In the fight against childhood obesity, video games are often seen as the enemy — sucking kids in to yet more sedentary screen time.
But some video games are designed to get kids moving, and a new study suggests that those games might help certain kids meet exercise goals that they’re not motivated to get in other ways.
The study’s authors suggest that vigorous video games may have the most potential to help inner-city minority kids, who tend to be at the highest risk for becoming overweight.
“A lot of people say screen time is a big factor in the rising tide of childhood obesity,” said lead author Todd Miller in a press release.
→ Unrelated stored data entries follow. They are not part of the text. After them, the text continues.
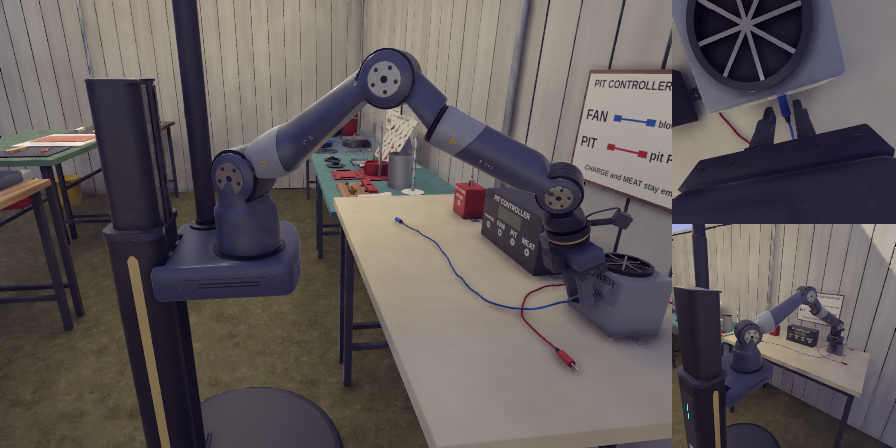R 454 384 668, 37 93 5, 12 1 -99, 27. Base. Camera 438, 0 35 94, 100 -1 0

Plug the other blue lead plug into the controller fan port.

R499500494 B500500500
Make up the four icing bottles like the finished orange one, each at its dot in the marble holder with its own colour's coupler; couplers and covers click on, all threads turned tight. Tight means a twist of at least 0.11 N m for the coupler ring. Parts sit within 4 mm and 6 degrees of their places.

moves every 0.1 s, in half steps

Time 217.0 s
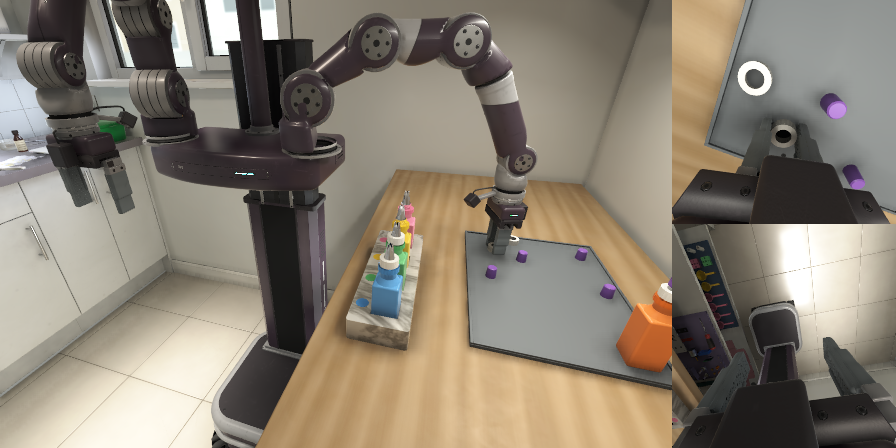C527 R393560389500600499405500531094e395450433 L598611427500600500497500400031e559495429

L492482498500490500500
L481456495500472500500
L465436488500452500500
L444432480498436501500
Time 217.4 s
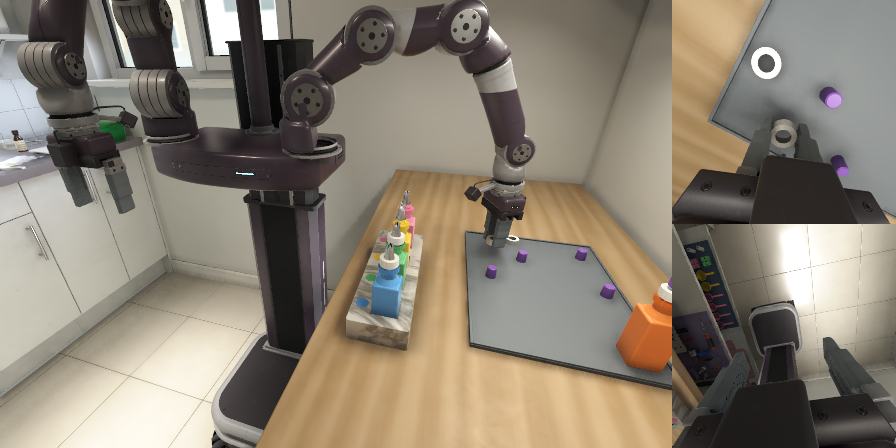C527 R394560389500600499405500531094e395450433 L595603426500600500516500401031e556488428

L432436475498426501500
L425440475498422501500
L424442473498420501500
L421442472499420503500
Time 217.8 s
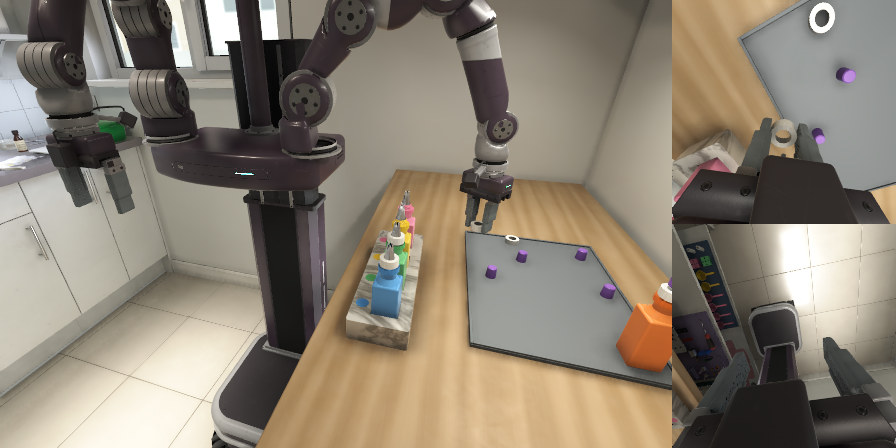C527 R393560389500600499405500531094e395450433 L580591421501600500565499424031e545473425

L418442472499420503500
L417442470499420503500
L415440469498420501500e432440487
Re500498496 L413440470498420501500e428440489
He’s an exercise scientist at the George Washington University School of Public Health and Health Services in Washington, D.C. “But if a kid hates playing dodge ball but loves Dance Dance Revolution, why not let him work up a sweat playing E-games?”
In its physical activity guidelines, the United States government recommends that kids get an hour of moderate to vigorous exercise most days of the week. But most American children fall short of that goal. And 17 percent of kids and teens in this country are now obese, according to the Centers for Disease Control and Prevention. African-American and Latino kids disproportionally end up in that category.
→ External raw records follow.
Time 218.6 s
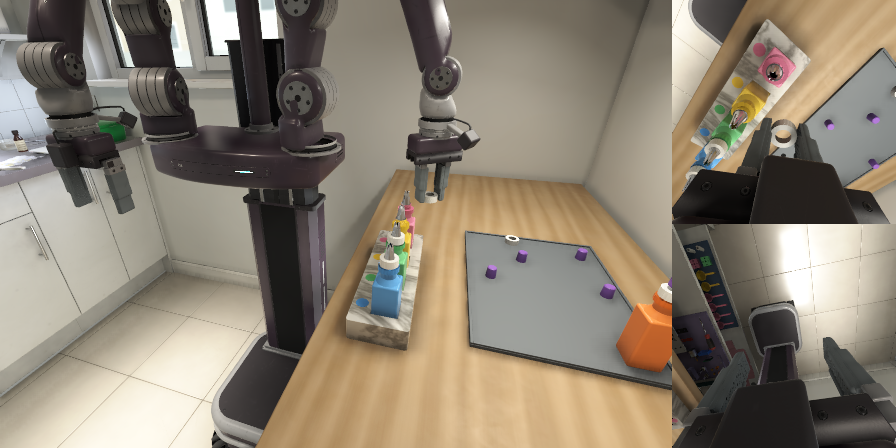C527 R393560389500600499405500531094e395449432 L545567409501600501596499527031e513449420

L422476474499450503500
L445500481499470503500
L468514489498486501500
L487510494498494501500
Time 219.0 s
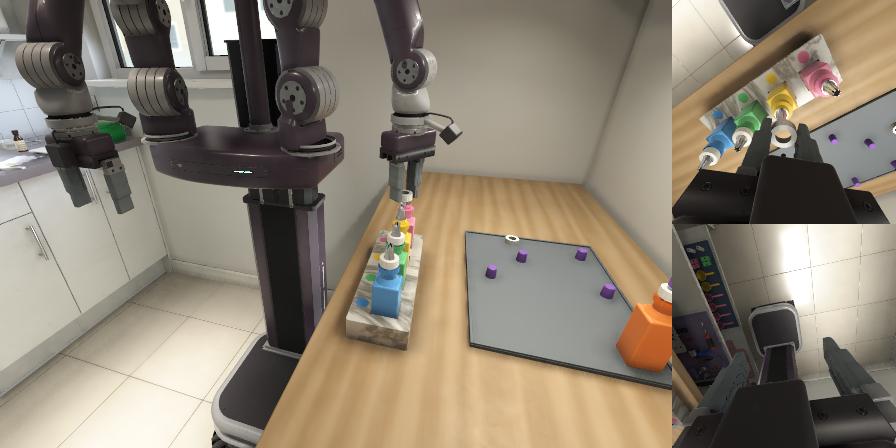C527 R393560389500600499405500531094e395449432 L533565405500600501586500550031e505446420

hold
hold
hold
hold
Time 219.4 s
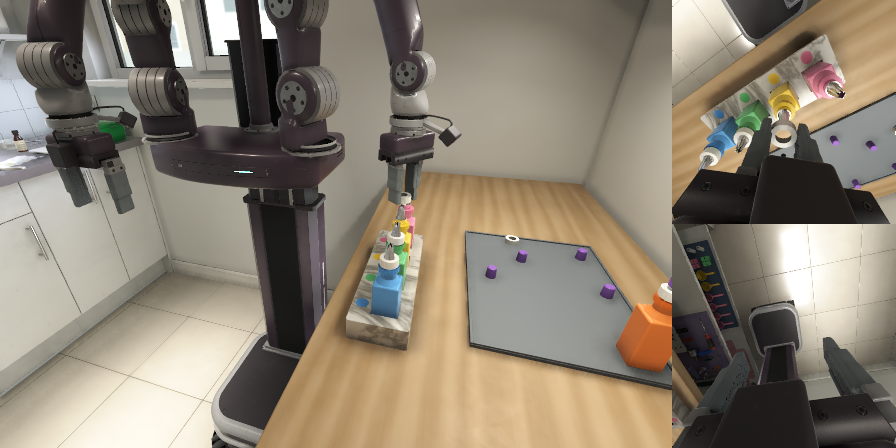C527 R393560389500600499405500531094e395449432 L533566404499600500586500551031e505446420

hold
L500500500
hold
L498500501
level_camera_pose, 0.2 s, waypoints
As part of the physical education curriculum, many schools have added interactive video games that get kids to move. To see how those games stack up against each other and against more traditional sports activities, Miller and colleagues studied about 100 kids in grades three through eight from an inner-city school in D.C. Most of the students were African-American and most qualified for subsidized school lunches.
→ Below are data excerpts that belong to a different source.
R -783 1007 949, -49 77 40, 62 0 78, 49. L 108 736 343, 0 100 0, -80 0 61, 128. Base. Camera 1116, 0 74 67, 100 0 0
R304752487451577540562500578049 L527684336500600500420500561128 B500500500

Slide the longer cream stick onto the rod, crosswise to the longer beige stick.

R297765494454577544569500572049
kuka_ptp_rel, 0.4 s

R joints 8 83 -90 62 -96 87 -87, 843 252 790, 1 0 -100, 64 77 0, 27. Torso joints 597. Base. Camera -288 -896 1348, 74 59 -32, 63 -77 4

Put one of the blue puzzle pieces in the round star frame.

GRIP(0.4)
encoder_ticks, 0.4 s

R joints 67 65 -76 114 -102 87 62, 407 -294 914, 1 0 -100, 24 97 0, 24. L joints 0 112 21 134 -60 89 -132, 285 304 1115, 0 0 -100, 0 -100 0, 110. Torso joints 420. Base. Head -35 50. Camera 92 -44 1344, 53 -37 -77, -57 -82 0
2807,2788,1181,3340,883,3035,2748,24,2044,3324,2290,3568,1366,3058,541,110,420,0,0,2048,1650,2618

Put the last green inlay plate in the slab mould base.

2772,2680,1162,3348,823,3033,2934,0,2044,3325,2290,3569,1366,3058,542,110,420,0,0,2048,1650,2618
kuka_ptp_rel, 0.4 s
During their normal gym period, kids were randomly assigned to do one of three activities: regular gym activities, such as dodge ball or jump rope; the game Dance Dance Revolution, which challenged them to repeat increasingly difficult dance moves; or the game Winds of Orbis: An Active Adventure, which put them in the role of a virtual superhero that had to climb, jump and do other active moves.
Each session lasted 20 minutes. And by the end of the experiment, each kid had done all three activities. All the while, the researchers measured how much energy they used up during the period.
In general, kids used more energy doing normal gym activities than they did playing either video game, the researchers report today in the journal Games for Health. But for kids in third through fifth grades, activity levels were high enough during video-game play to qualify as “vigorous.” And Orbis pushed kids to move more energetically than Dance Dance Revolution did.
Those findings suggest that role-playing games that allow kids to control the pace of the game might help some kids meet requirements for physical activity, particularly in certain groups.
On a more discouraging note, kids in grades six and up expended less energy than younger kids did on all three activities. In the older group, girls also expended less energy at all activities compared to boys, reinforcing how hard it is for adolescent, inner-city girls to get enough exercise.
“Our study has substantial public health relevance, as we studied a relatively large sample of inner-city school children who may be most at risk for sedentary behavior and for obesity,” the researchers wrote. “It appears as though e-gaming may provide an effective adjunct to traditional PE activities in promoting recommended daily levels of — at least in younger children and perhaps in overweight/obese children.”